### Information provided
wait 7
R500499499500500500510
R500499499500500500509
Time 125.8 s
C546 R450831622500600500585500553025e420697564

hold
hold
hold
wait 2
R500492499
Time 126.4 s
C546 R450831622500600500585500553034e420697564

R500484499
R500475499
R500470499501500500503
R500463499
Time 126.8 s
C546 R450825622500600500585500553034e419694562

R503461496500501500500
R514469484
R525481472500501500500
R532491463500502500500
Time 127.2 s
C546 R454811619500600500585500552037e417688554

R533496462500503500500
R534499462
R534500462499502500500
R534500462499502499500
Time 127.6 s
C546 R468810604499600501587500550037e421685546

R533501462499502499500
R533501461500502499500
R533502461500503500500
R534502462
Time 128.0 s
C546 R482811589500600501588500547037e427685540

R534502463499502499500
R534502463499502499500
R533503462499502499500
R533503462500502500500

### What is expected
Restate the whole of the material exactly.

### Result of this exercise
wait 7
R500499499500500500510
R500499499500500500509
Time 125.8 s
C546 R450831622500600500585500553025e420697564

hold
hold
hold
wait 2
R500492499
Time 126.4 s
C546 R450831622500600500585500553034e420697564

R500484499
R500475499
R500470499501500500503
R500463499
Time 126.8 s
C546 R450825622500600500585500553034e419694562

R503461496500501500500
R514469484
R525481472500501500500
R532491463500502500500
Time 127.2 s
C546 R454811619500600500585500552037e417688554

R533496462500503500500
R534499462
R534500462499502500500
R534500462499502499500
Time 127.6 s
C546 R468810604499600501587500550037e421685546

R533501462499502499500
R533501461500502499500
R533502461500503500500
R534502462
Time 128.0 s
C546 R482811589500600501588500547037e427685540

R534502463499502499500
R534502463499502499500
R533503462499502499500
R533503462500502500500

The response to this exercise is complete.